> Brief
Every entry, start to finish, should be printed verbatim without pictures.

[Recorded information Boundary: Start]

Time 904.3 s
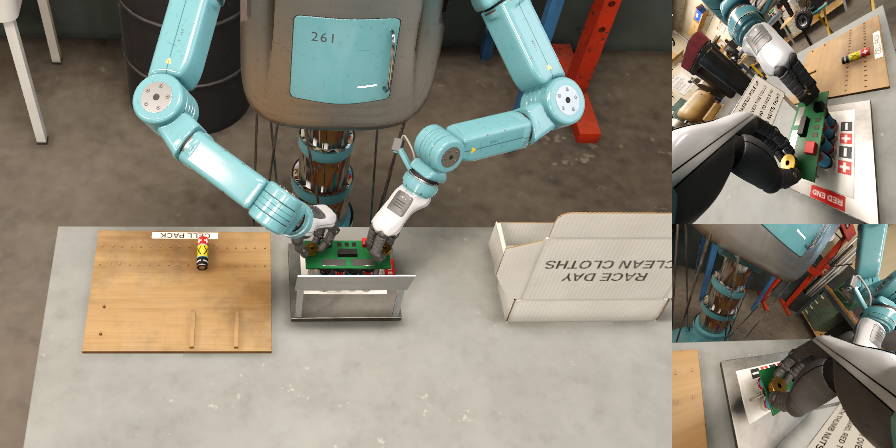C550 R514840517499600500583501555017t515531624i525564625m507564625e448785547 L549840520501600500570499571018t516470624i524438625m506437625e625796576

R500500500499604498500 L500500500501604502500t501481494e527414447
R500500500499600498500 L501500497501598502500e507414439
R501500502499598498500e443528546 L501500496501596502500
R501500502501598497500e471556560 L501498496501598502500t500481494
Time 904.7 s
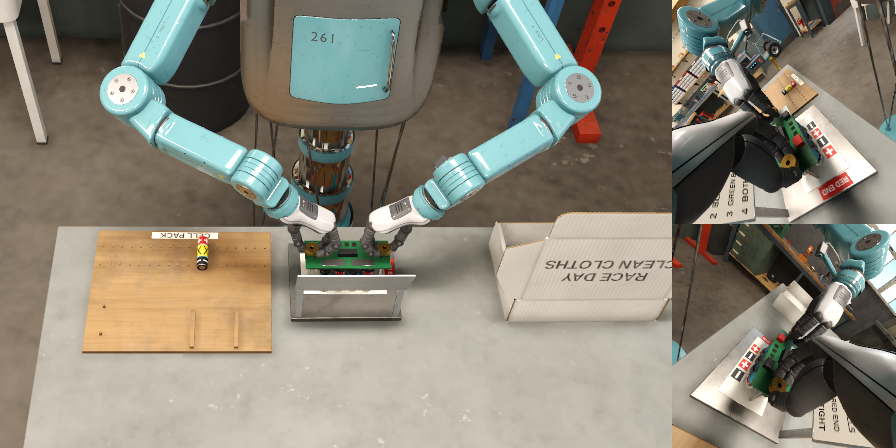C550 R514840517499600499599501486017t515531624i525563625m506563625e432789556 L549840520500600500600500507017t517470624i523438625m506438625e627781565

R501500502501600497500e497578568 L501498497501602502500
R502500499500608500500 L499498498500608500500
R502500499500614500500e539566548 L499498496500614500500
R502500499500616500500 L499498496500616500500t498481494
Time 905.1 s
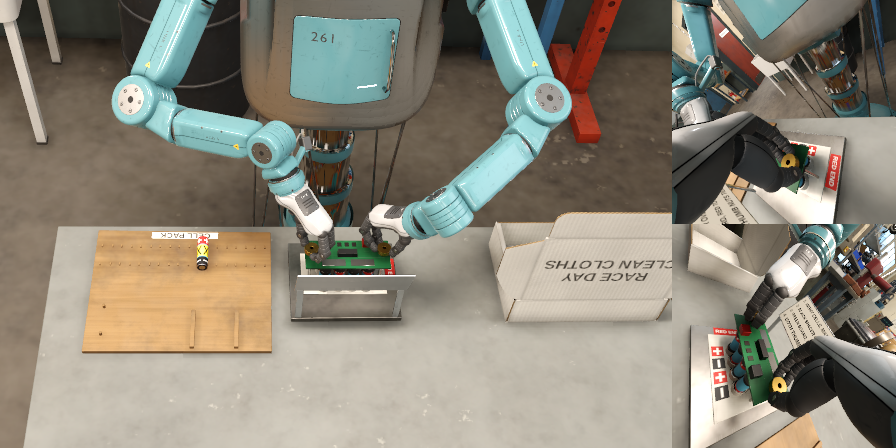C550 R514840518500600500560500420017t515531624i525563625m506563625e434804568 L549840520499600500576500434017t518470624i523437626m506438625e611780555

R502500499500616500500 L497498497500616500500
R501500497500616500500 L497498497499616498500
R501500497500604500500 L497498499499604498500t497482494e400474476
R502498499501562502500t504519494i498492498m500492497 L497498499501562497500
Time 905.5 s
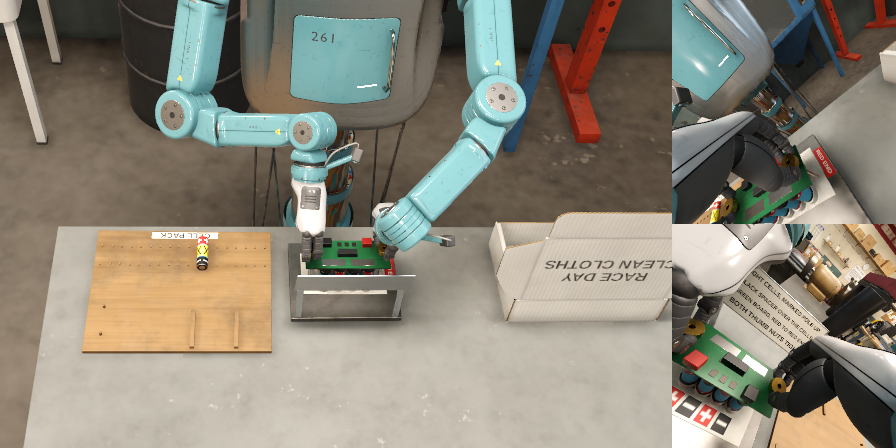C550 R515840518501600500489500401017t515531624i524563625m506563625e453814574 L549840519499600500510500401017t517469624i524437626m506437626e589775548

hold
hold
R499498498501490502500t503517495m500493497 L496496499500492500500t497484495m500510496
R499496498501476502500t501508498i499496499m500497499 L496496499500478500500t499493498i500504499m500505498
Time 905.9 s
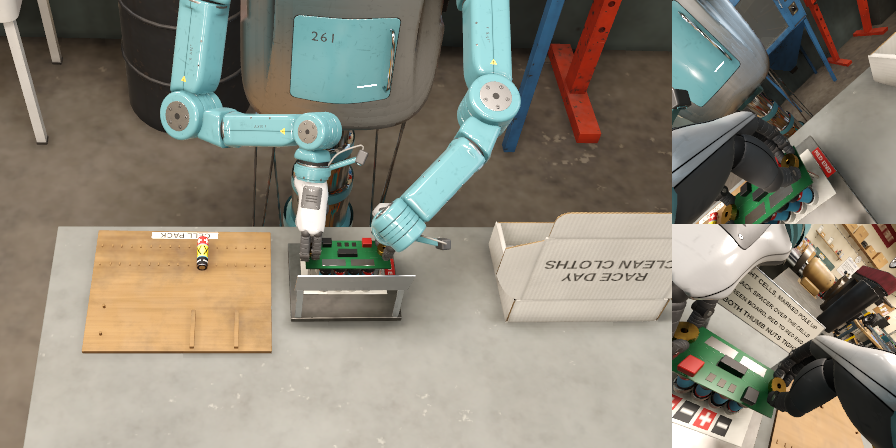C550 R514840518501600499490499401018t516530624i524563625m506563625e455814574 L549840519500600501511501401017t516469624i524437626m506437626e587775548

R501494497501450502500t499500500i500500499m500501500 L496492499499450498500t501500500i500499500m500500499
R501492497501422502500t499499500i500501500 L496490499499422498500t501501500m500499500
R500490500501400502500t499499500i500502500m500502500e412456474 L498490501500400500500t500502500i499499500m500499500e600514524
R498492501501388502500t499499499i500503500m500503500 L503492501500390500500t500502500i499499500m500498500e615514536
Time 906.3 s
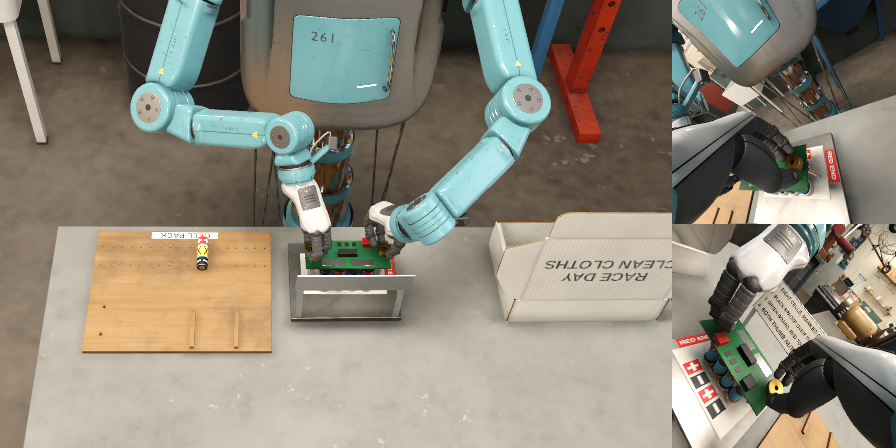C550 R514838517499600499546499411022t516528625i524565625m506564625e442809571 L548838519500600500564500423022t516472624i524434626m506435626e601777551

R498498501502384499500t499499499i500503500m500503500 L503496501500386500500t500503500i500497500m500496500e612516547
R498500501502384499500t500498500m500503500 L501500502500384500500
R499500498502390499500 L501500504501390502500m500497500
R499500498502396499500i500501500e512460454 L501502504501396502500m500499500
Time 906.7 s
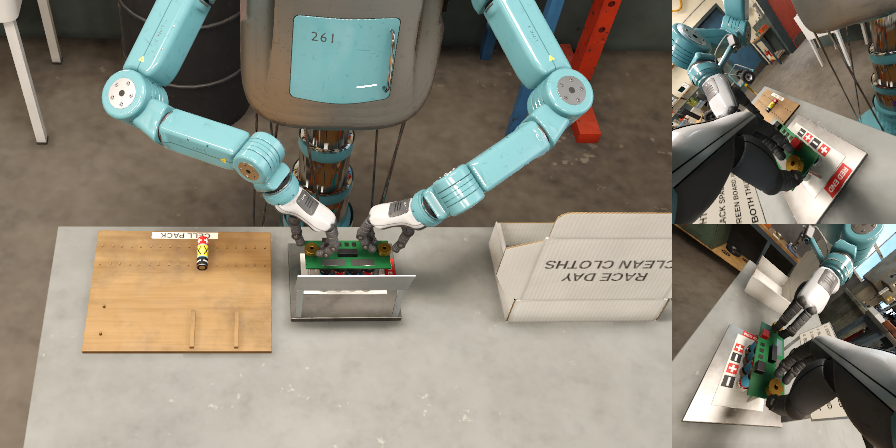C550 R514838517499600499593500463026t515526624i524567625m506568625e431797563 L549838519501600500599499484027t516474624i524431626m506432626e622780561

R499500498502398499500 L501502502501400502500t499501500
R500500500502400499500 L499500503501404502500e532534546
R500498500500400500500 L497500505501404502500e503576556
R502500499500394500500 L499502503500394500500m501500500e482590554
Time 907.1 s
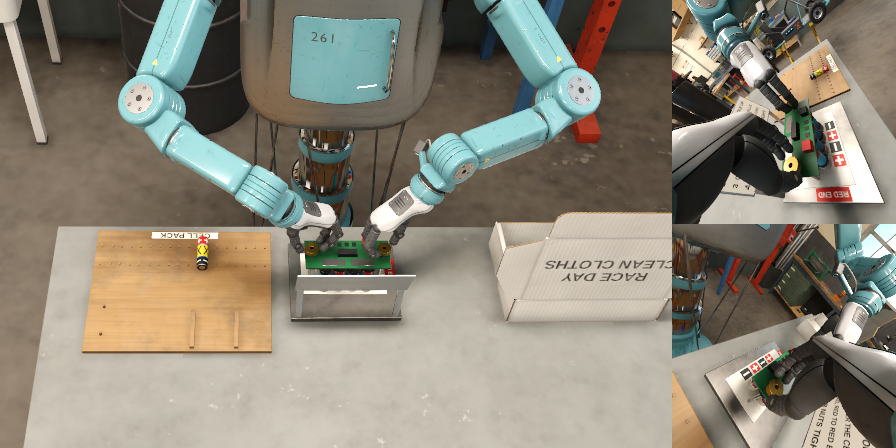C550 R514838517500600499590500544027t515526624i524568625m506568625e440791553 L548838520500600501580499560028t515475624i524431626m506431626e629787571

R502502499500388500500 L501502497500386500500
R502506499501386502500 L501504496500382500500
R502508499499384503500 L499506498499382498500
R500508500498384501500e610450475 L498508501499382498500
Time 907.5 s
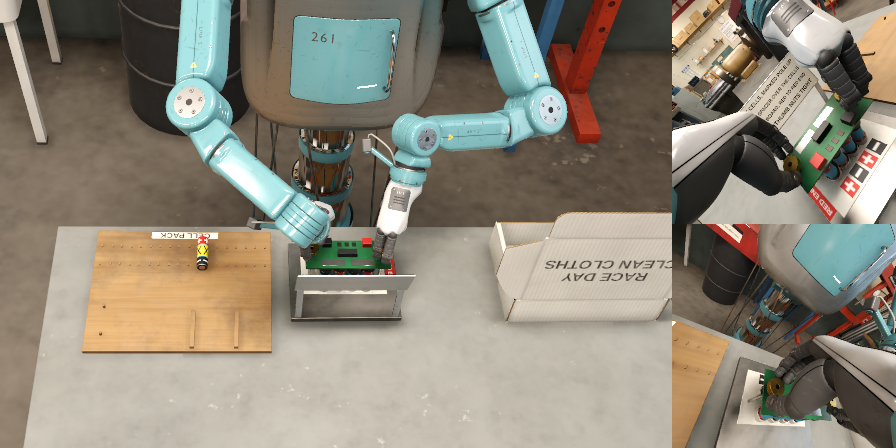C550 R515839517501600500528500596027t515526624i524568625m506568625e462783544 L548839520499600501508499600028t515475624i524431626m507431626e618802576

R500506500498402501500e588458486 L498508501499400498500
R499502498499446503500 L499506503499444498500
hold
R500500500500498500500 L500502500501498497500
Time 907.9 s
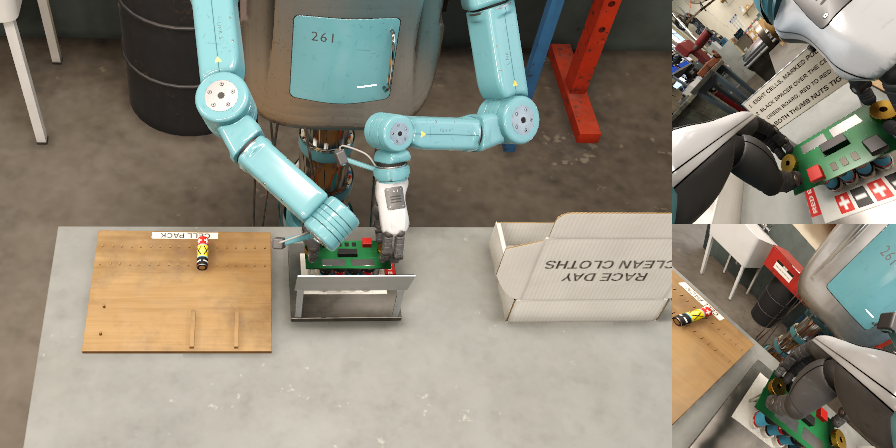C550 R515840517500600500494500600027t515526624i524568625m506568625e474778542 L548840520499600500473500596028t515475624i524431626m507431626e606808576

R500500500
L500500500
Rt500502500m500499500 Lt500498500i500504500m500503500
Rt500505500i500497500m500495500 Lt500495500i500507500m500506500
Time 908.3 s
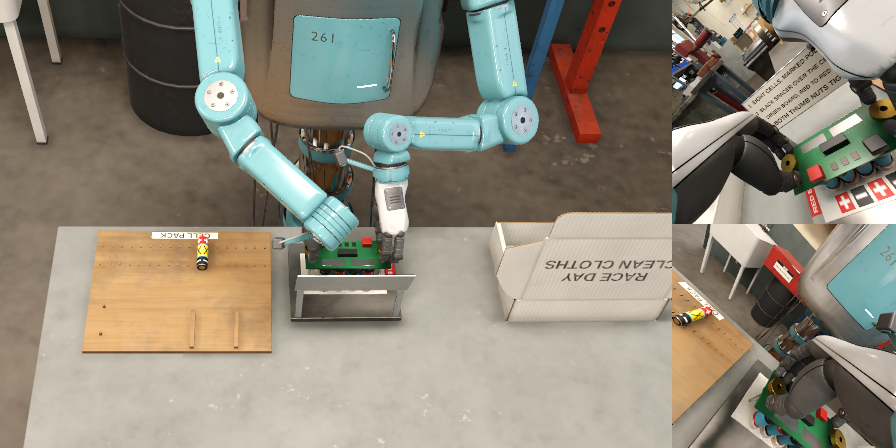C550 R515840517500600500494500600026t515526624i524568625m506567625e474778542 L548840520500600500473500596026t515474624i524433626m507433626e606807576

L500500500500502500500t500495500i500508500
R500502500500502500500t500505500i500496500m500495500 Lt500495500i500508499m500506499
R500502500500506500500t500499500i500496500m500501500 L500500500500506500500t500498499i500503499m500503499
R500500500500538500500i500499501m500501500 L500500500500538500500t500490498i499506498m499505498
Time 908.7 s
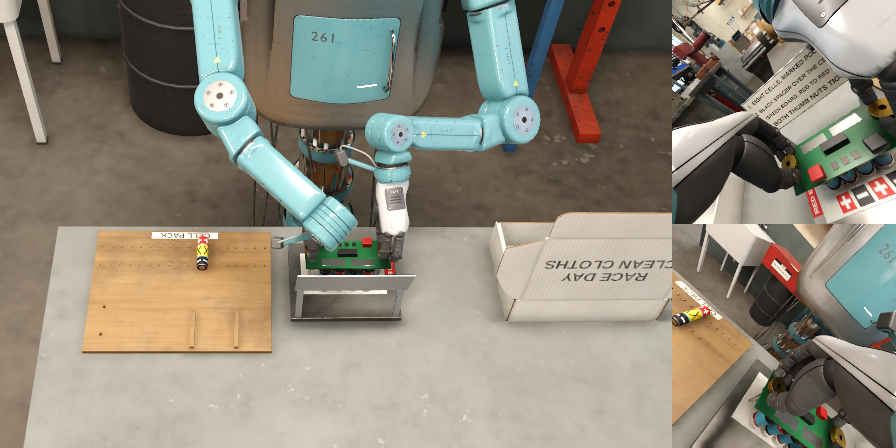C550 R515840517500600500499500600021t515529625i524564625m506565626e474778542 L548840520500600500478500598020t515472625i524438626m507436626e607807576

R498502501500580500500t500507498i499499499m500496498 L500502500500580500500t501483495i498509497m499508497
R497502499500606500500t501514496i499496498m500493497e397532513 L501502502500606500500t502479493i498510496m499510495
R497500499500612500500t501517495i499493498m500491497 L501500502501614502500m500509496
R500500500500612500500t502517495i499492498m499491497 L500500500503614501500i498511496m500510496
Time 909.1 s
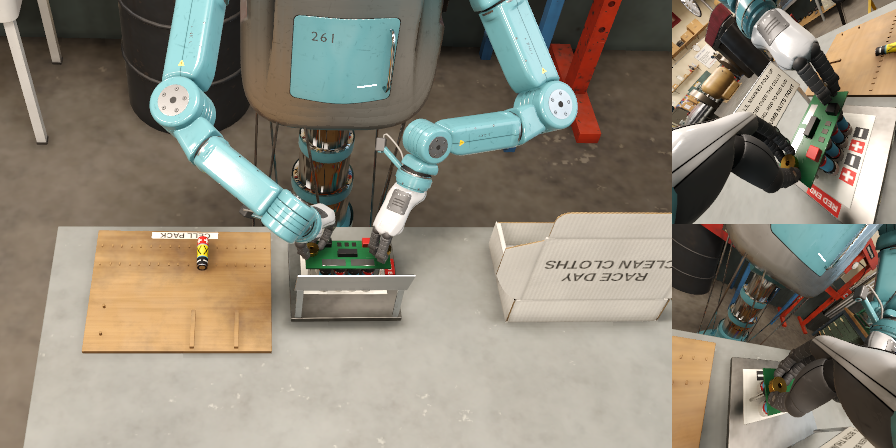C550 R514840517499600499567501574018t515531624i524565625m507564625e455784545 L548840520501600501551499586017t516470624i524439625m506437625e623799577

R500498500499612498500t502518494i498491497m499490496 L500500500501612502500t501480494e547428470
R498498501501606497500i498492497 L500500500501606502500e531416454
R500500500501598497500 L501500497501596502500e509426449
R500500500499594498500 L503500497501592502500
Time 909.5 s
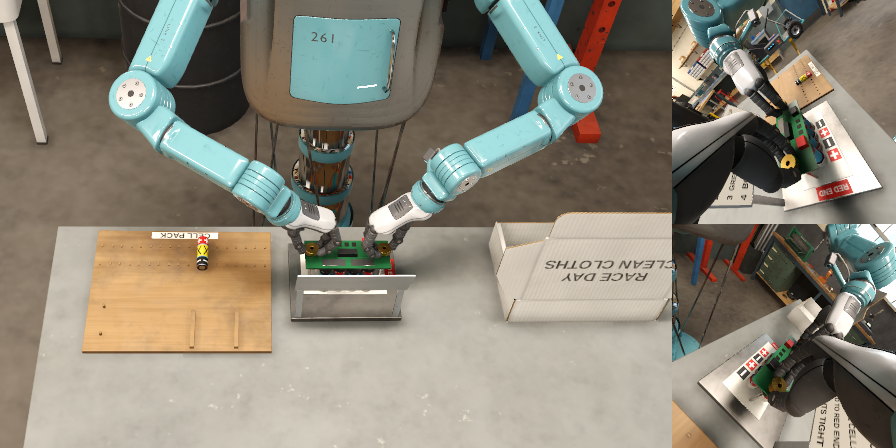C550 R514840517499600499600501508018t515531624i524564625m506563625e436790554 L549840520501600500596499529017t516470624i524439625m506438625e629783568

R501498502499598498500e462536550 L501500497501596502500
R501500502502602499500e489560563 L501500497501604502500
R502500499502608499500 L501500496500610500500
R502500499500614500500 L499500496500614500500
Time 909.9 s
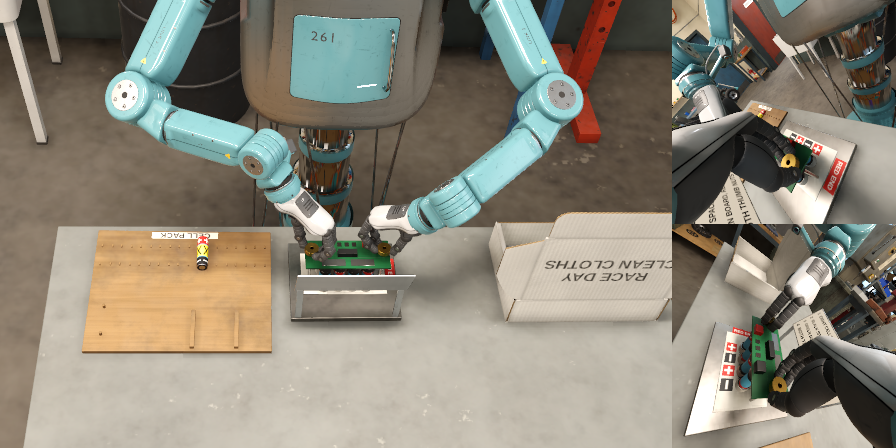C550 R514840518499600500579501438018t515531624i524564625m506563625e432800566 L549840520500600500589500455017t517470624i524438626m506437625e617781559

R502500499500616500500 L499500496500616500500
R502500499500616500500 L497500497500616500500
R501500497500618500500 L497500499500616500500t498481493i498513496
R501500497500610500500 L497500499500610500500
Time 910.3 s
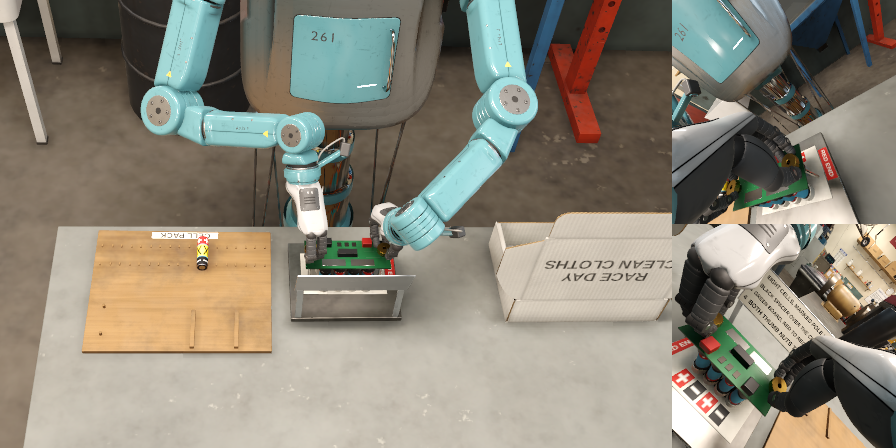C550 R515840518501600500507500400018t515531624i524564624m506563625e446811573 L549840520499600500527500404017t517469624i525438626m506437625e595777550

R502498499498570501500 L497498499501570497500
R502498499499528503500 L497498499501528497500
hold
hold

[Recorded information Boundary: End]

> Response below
Time 904.3 s
C550 R514840517499600500583501555017t515531624i525564625m507564625e448785547 L549840520501600500570499571018t516470624i524438625m506437625e625796576

R500500500499604498500 L500500500501604502500t501481494e527414447
R500500500499600498500 L501500497501598502500e507414439
R501500502499598498500e443528546 L501500496501596502500
R501500502501598497500e471556560 L501498496501598502500t500481494
Time 904.7 s
C550 R514840517499600499599501486017t515531624i525563625m506563625e432789556 L549840520500600500600500507017t517470624i523438625m506438625e627781565

R501500502501600497500e497578568 L501498497501602502500
R502500499500608500500 L499498498500608500500
R502500499500614500500e539566548 L499498496500614500500
R502500499500616500500 L499498496500616500500t498481494
Time 905.1 s
C550 R514840518500600500560500420017t515531624i525563625m506563625e434804568 L549840520499600500576500434017t518470624i523437626m506438625e611780555

R502500499500616500500 L497498497500616500500
R501500497500616500500 L497498497499616498500
R501500497500604500500 L497498499499604498500t497482494e400474476
R502498499501562502500t504519494i498492498m500492497 L497498499501562497500
Time 905.5 s
C550 R515840518501600500489500401017t515531624i524563625m506563625e453814574 L549840519499600500510500401017t517469624i524437626m506437626e589775548

hold
hold
R499498498501490502500t503517495m500493497 L496496499500492500500t497484495m500510496
R499496498501476502500t501508498i499496499m500497499 L496496499500478500500t499493498i500504499m500505498
Time 905.9 s
C550 R514840518501600499490499401018t516530624i524563625m506563625e455814574 L549840519500600501511501401017t516469624i524437626m506437626e587775548

R501494497501450502500t499500500i500500499m500501500 L496492499499450498500t501500500i500499500m500500499
R501492497501422502500t499499500i500501500 L496490499499422498500t501501500m500499500
R500490500501400502500t499499500i500502500m500502500e412456474 L498490501500400500500t500502500i499499500m500499500e600514524
R498492501501388502500t499499499i500503500m500503500 L503492501500390500500t500502500i499499500m500498500e615514536
Time 906.3 s
C550 R514838517499600499546499411022t516528625i524565625m506564625e442809571 L548838519500600500564500423022t516472624i524434626m506435626e601777551

R498498501502384499500t499499499i500503500m500503500 L503496501500386500500t500503500i500497500m500496500e612516547
R498500501502384499500t500498500m500503500 L501500502500384500500
R499500498502390499500 L501500504501390502500m500497500
R499500498502396499500i500501500e512460454 L501502504501396502500m500499500
Time 906.7 s
C550 R514838517499600499593500463026t515526624i524567625m506568625e431797563 L549838519501600500599499484027t516474624i524431626m506432626e622780561

R499500498502398499500 L501502502501400502500t499501500
R500500500502400499500 L499500503501404502500e532534546
R500498500500400500500 L497500505501404502500e503576556
R502500499500394500500 L499502503500394500500m501500500e482590554
Time 907.1 s
C550 R514838517500600499590500544027t515526624i524568625m506568625e440791553 L548838520500600501580499560028t515475624i524431626m506431626e629787571

R502502499500388500500 L501502497500386500500
R502506499501386502500 L501504496500382500500
R502508499499384503500 L499506498499382498500
R500508500498384501500e610450475 L498508501499382498500
Time 907.5 s
C550 R515839517501600500528500596027t515526624i524568625m506568625e462783544 L548839520499600501508499600028t515475624i524431626m507431626e618802576

R500506500498402501500e588458486 L498508501499400498500
R499502498499446503500 L499506503499444498500
hold
R500500500500498500500 L500502500501498497500
Time 907.9 s
C550 R515840517500600500494500600027t515526624i524568625m506568625e474778542 L548840520499600500473500596028t515475624i524431626m507431626e606808576

R500500500
L500500500
Rt500502500m500499500 Lt500498500i500504500m500503500
Rt500505500i500497500m500495500 Lt500495500i500507500m500506500
Time 908.3 s
C550 R515840517500600500494500600026t515526624i524568625m506567625e474778542 L548840520500600500473500596026t515474624i524433626m507433626e606807576

L500500500500502500500t500495500i500508500
R500502500500502500500t500505500i500496500m500495500 Lt500495500i500508499m500506499
R500502500500506500500t500499500i500496500m500501500 L500500500500506500500t500498499i500503499m500503499
R500500500500538500500i500499501m500501500 L500500500500538500500t500490498i499506498m499505498
Time 908.7 s
C550 R515840517500600500499500600021t515529625i524564625m506565626e474778542 L548840520500600500478500598020t515472625i524438626m507436626e607807576

R498502501500580500500t500507498i499499499m500496498 L500502500500580500500t501483495i498509497m499508497
R497502499500606500500t501514496i499496498m500493497e397532513 L501502502500606500500t502479493i498510496m499510495
R497500499500612500500t501517495i499493498m500491497 L501500502501614502500m500509496
R500500500500612500500t502517495i499492498m499491497 L500500500503614501500i498511496m500510496
Time 909.1 s
C550 R514840517499600499567501574018t515531624i524565625m507564625e455784545 L548840520501600501551499586017t516470624i524439625m506437625e623799577

R500498500499612498500t502518494i498491497m499490496 L500500500501612502500t501480494e547428470
R498498501501606497500i498492497 L500500500501606502500e531416454
R500500500501598497500 L501500497501596502500e509426449
R500500500499594498500 L503500497501592502500
Time 909.5 s
C550 R514840517499600499600501508018t515531624i524564625m506563625e436790554 L549840520501600500596499529017t516470624i524439625m506438625e629783568

R501498502499598498500e462536550 L501500497501596502500
R501500502502602499500e489560563 L501500497501604502500
R502500499502608499500 L501500496500610500500
R502500499500614500500 L499500496500614500500
Time 909.9 s
C550 R514840518499600500579501438018t515531624i524564625m506563625e432800566 L549840520500600500589500455017t517470624i524438626m506437625e617781559

R502500499500616500500 L499500496500616500500
R502500499500616500500 L497500497500616500500
R501500497500618500500 L497500499500616500500t498481493i498513496
R501500497500610500500 L497500499500610500500
Time 910.3 s
C550 R515840518501600500507500400018t515531624i524564624m506563625e446811573 L549840520499600500527500404017t517469624i525438626m506437625e595777550

R502498499498570501500 L497498499501570497500
R502498499499528503500 L497498499501528497500
hold
hold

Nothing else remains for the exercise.